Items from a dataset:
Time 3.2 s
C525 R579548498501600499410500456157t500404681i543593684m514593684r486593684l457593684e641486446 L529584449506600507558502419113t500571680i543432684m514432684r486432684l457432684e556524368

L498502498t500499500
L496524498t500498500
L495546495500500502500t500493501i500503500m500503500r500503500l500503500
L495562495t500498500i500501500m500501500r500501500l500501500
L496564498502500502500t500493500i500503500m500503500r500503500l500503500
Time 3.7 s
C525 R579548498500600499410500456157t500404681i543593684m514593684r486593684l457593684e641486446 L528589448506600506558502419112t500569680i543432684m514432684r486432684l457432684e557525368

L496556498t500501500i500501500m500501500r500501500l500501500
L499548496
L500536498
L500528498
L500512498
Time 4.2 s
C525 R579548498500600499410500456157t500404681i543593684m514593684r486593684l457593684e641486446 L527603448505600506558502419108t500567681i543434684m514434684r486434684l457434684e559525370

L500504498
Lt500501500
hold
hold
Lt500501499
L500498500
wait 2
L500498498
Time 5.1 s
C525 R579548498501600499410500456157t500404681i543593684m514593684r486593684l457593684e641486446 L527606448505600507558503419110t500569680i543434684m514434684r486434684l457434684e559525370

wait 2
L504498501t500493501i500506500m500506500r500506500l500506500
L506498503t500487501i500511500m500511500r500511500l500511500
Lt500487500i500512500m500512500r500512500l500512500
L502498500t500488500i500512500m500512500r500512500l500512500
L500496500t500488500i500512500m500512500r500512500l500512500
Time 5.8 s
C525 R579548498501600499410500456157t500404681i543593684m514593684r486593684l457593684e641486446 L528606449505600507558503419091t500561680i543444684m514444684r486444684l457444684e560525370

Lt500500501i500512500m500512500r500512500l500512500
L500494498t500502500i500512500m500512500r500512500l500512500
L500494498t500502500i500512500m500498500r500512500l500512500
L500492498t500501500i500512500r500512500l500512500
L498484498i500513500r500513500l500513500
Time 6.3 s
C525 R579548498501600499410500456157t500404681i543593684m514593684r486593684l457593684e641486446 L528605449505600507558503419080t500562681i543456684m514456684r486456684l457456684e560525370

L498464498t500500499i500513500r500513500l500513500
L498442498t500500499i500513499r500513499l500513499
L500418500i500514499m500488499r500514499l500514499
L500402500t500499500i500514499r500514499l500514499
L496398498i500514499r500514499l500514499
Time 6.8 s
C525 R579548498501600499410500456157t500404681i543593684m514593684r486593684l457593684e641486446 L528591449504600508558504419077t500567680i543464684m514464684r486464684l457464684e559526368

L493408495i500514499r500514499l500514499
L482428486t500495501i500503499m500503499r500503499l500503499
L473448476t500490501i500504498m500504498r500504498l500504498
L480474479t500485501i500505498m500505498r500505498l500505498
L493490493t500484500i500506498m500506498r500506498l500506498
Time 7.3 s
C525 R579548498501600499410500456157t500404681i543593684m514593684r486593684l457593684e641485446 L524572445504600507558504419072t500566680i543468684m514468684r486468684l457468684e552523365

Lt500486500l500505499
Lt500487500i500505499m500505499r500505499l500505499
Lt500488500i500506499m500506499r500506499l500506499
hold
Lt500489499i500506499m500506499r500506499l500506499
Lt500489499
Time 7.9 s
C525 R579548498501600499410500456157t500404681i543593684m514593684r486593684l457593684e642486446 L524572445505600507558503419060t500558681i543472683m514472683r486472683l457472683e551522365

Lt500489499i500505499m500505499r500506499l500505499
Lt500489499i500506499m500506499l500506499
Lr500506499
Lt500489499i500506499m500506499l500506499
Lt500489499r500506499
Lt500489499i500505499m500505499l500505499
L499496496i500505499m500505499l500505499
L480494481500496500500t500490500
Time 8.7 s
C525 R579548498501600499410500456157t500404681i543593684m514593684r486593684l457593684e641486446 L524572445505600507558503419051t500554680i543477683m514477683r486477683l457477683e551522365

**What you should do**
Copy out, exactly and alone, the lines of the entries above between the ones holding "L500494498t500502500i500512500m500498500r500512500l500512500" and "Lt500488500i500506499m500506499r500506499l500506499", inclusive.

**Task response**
L500494498t500502500i500512500m500498500r500512500l500512500
L500492498t500501500i500512500r500512500l500512500
L498484498i500513500r500513500l500513500
Time 6.3 s
C525 R579548498501600499410500456157t500404681i543593684m514593684r486593684l457593684e641486446 L528605449505600507558503419080t500562681i543456684m514456684r486456684l457456684e560525370

L498464498t500500499i500513500r500513500l500513500
L498442498t500500499i500513499r500513499l500513499
L500418500i500514499m500488499r500514499l500514499
L500402500t500499500i500514499r500514499l500514499
L496398498i500514499r500514499l500514499
Time 6.8 s
C525 R579548498501600499410500456157t500404681i543593684m514593684r486593684l457593684e641486446 L528591449504600508558504419077t500567680i543464684m514464684r486464684l457464684e559526368

L493408495i500514499r500514499l500514499
L482428486t500495501i500503499m500503499r500503499l500503499
L473448476t500490501i500504498m500504498r500504498l500504498
L480474479t500485501i500505498m500505498r500505498l500505498
L493490493t500484500i500506498m500506498r500506498l500506498
Time 7.3 s
C525 R579548498501600499410500456157t500404681i543593684m514593684r486593684l457593684e641485446 L524572445504600507558504419072t500566680i543468684m514468684r486468684l457468684e552523365

Lt500486500l500505499
Lt500487500i500505499m500505499r500505499l500505499
Lt500488500i500506499m500506499r500506499l500506499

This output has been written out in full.